These arguments about women’s vulnerability or virtuousness and their predisposition to being more environmentally friendly resonate with the women and development (WAD) or women, environment and development (WED) debates. Women were portrayed as closer to nature and more environmentally conscious than their male counterparts, a notion that held powerful sway in some development circles since the 1980s. Some of the present research on gender and climate change echoes those notions. But a large part of it also builds on assumptions about women’s poverty and vulnerability to natural hazards.

3. Poverty, natural calamities and women’s behaviour

In this section I examine research on the ‘feminisation of poverty,’ on the linkages between vulnerability and poverty as well on adaptation in face of environmental change. I go on to examine work done on gender and natural calamities, followed by research

S. Arora-Jonsson / Global Environmental Change 21 (2011) 744–751 745

on women’s attitudes towards the environment. The section ends by exploring the implications of this body of scholarship for understanding gender and climate change.

3.1. Poverty and its ‘feminisation’

According to Chant, the assertion that women make up 70% of the poor is anecdotal rather than empirically or statistically rigorous. It is usually coupled with what she considers as the deeply problematic assertion about the ‘feminisation of poverty’ a concept that has been contested by several scholars (Chant, 2010:1). The feminisation of poverty has been used to explain differences between male and female poverty in a given context as well as changes in male and female poverty over time. Typically, this approach has fed the perception that female headed house- holds, however defined, tend to be poorer than other households. Empirical work has however cast doubt on this generalization and shown it to be inaccurate (Medeiros and Costa, 2008; Sen, 2008:6).

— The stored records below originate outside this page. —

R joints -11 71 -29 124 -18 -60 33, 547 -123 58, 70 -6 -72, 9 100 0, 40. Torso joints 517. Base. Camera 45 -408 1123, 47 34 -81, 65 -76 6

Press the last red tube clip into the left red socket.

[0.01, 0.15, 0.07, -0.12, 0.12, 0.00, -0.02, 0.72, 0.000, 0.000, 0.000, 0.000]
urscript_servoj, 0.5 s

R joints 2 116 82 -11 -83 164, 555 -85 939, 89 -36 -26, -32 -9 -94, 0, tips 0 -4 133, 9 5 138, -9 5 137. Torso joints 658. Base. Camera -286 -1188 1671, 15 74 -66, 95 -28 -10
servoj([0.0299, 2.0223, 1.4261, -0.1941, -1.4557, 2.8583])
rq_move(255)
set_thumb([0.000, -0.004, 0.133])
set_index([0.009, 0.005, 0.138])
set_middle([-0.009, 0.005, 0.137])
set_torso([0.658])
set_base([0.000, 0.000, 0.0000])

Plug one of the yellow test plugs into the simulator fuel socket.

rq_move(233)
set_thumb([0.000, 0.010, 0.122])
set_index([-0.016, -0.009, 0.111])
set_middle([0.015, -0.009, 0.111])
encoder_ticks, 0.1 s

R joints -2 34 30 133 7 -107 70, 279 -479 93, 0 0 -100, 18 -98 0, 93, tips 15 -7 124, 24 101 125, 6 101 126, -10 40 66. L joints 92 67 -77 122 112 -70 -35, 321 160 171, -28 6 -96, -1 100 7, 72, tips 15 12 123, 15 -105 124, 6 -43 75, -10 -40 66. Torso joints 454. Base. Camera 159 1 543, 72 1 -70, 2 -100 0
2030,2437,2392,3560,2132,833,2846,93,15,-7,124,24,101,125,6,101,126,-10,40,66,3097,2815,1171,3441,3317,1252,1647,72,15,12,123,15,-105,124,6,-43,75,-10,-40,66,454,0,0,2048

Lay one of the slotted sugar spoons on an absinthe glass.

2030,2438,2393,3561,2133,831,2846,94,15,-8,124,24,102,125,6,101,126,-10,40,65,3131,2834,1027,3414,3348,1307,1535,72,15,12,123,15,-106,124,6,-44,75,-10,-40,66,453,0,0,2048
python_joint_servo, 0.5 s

No scientific study is ever cited to document percentages such as the assertion that 70% of all poor people are women. Examining data from 1995, Marcoux writes that the 70/30 ratio of poor women to men is implausible given the age distribution of the global population and its household characteristics (1998). There is in fact little gender disaggregated data to support the feminisation of poverty thesis though more would be needed to study the differentiated impacts of poverty on men and women. Apart from that, people participate not necessarily as individuals but as family breadwinners in the labour market or otherwise. It is difficult to generalize about poverty without taking account of the existence and extent of all contributions to household income (Kabeer, 2008).

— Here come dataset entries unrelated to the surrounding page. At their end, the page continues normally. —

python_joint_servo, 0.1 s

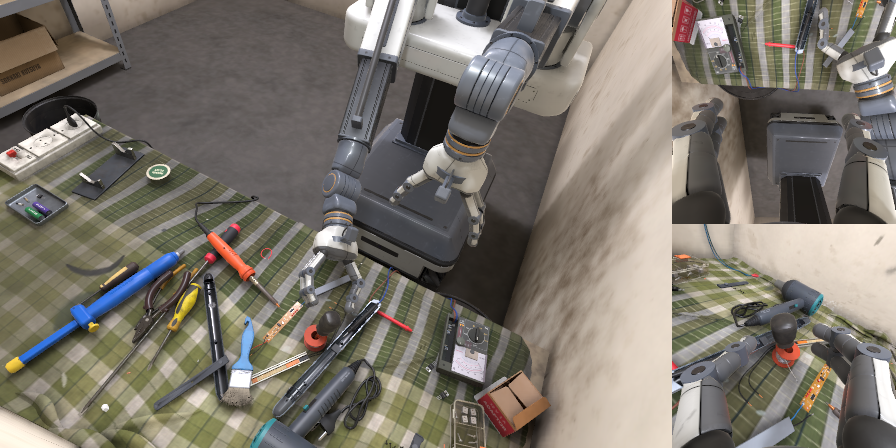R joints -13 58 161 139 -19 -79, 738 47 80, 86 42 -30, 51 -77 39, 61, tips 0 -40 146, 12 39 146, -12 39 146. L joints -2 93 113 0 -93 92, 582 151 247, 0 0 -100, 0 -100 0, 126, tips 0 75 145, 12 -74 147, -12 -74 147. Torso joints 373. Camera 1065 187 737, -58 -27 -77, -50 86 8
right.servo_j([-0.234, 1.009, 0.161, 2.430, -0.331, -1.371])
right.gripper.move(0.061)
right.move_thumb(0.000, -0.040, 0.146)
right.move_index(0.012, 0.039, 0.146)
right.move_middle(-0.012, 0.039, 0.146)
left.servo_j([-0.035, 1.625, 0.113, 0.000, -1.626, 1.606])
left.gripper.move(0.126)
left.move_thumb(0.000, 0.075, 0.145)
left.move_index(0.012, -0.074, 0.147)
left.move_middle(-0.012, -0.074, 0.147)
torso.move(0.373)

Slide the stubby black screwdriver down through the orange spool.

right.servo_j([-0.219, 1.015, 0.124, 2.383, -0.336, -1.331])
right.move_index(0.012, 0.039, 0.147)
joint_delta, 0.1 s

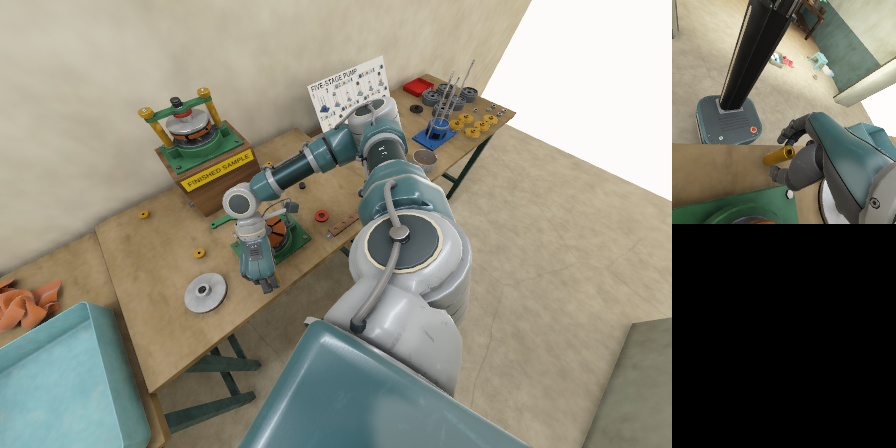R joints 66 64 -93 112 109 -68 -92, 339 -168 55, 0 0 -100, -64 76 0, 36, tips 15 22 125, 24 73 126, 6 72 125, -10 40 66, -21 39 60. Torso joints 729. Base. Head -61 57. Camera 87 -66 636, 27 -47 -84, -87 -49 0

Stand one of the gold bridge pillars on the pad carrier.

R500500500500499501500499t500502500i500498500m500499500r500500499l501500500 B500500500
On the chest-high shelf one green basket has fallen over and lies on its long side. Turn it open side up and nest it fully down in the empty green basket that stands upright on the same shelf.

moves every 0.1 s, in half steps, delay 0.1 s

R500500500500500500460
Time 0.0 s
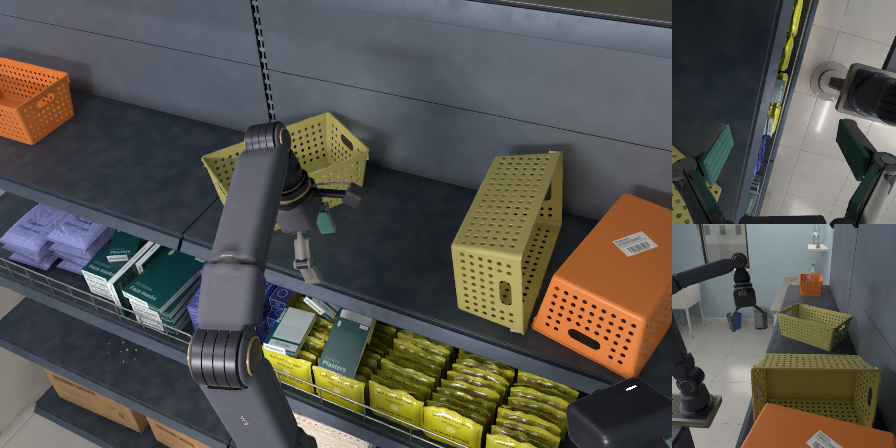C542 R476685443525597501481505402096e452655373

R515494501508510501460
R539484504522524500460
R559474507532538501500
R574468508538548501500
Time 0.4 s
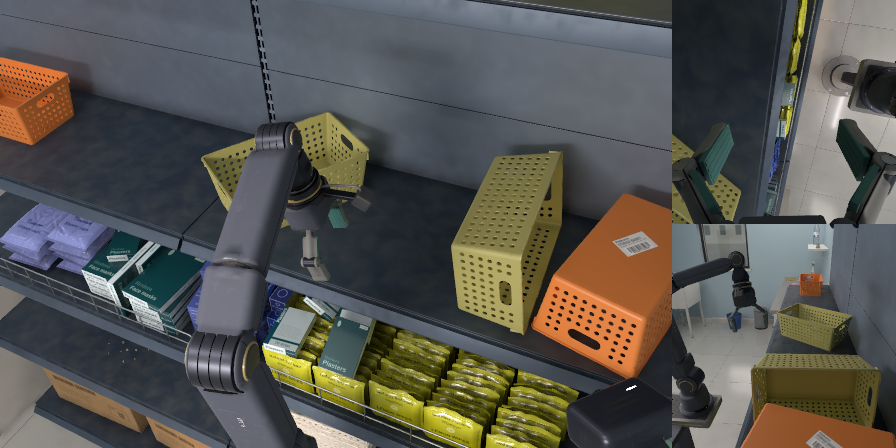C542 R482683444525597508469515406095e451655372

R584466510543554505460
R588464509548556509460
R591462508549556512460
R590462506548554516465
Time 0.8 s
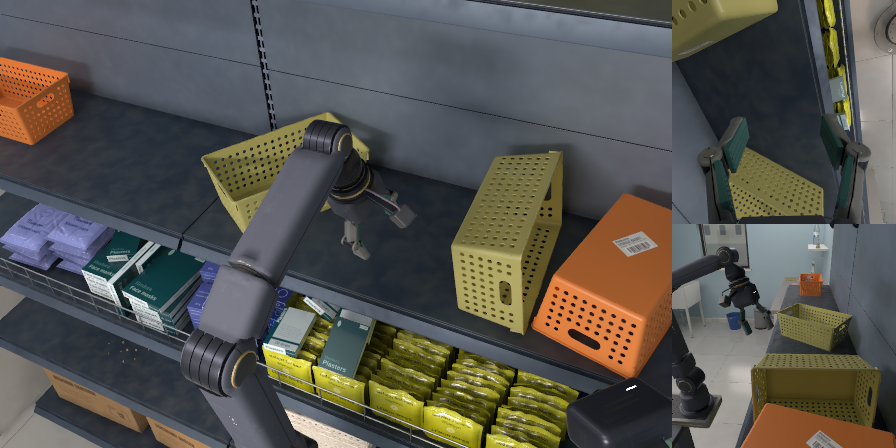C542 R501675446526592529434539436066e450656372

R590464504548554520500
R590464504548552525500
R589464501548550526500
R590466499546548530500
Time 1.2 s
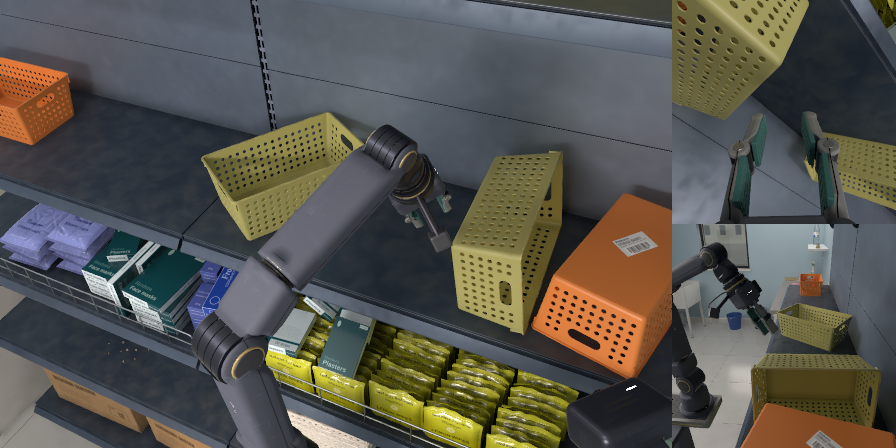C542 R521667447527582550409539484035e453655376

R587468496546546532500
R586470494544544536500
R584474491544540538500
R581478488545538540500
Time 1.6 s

Chant points out that while on the one hand, the assertion about the feminisation of poverty has been useful in garnering resources for women, on the other, it simplifies the concepts of poverty and gender (2010:1). The unfortunate term ‘feminisation of poverty’, writes Jackson, has come to mean not (as gender analysis would suggest) that poverty is a gendered experience, but that the poor are mostly women leading to the fallacy that poverty alleviation would automatically lead to gender equality (1996:491). Others have also shown that poverty and gender discrimination do not necessarily go hand in hand. Rising incomes have not eradicated discrimination against women. While in no way a universal phenomena, excess girl child mortality in Tamil Nadu in India seems to have appeared most strikingly among upwardly mobile households (Harriss-White, 1999). The 2001 census in India makes it clear that the most adverse sex ratios among children are reported by some of its fastest growing, economically well developed and literate states (Premi, 2001). Sex determination tests have led to female foeticide for those who can afford new reproductive technologies (Patel, 2007).

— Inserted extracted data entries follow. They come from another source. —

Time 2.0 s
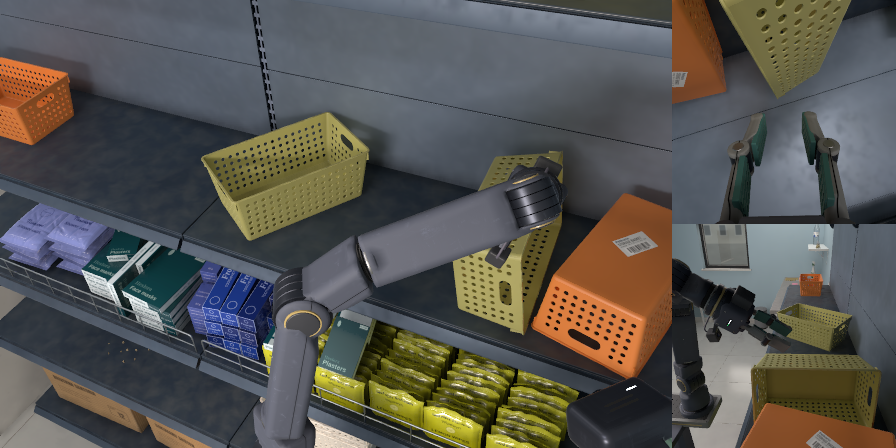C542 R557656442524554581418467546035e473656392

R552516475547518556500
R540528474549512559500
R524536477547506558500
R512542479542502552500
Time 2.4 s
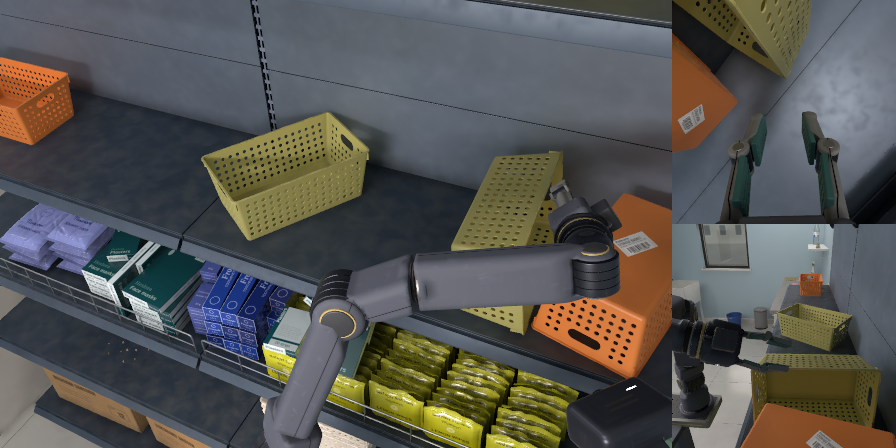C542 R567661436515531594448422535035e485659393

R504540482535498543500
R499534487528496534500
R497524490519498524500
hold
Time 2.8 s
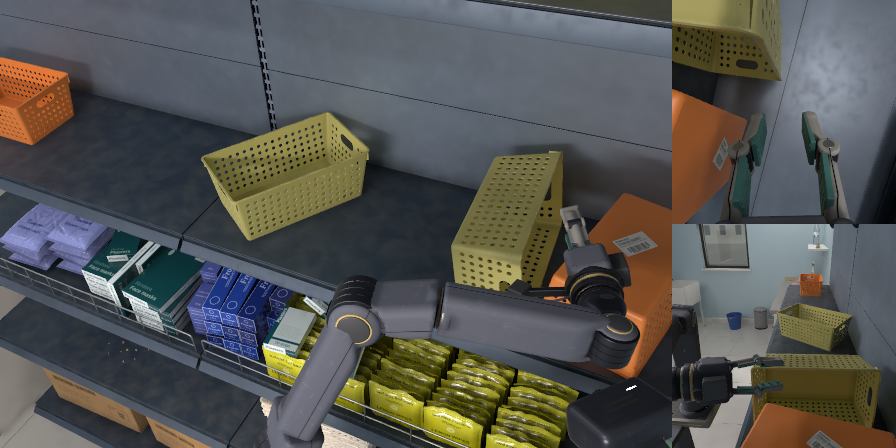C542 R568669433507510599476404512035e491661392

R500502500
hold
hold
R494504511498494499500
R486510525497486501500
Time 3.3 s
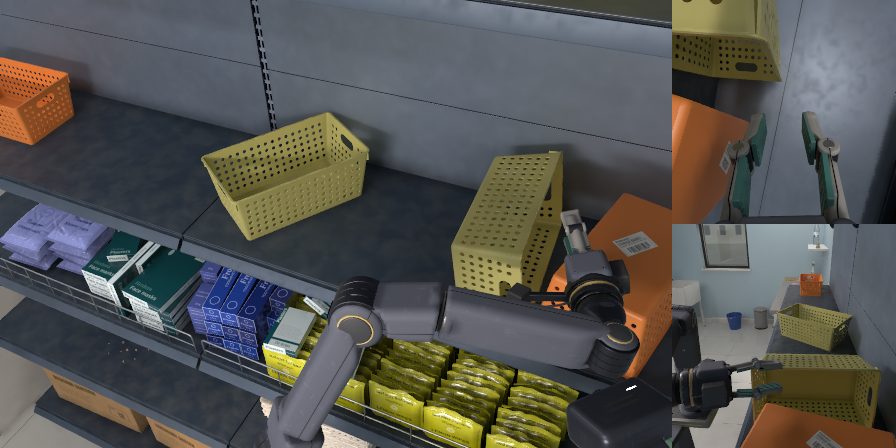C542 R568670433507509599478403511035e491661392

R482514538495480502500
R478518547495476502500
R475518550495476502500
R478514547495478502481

Gender and poverty are two distinct forms of disadvantage. In her article ‘Gender and the Poverty Trap’ Jackson shows the inconsistencies in the assumption that all women-headed house- holds are poor. Citing the work of Ahmad and Chalk from 1994, she points to the invalidity of the time-series data (due to high intra- group variations) on which assumptions about the poverty of women headed households are based (e.g. World Bank, 1989 and IFAD report). She draws on the work of several scholars (for example, Gillespie and McNeill, 1992; Lipton and Payne, 1994) who have seriously questioned arguments about food bias. She also shows that increases in mortality during famines affect men more than women, that women tend to have a greater life expectancy though they may not have better health, that violence has to do with other things than poverty and points to empirical evidence that shows that gender relations are in fact more equitable in many poor Indian households than in wealthier ones

(1996:491–498). The scepticism about the poverty of women headed households has led to the questioning of the thesis of the feminisation of poverty by several scholars (Kabeer, 2008; Davids and van Driel, 2010). The rising number of female headed households in many regions of the world partly reflects the unwillingness of women to continue accepting the injustice of their situation in conjugal homes. Women headed households have given rise to claims about the ‘feminisation of poverty’ but there is no necessary association between female headship and poverty (Kabeer, 2008:5).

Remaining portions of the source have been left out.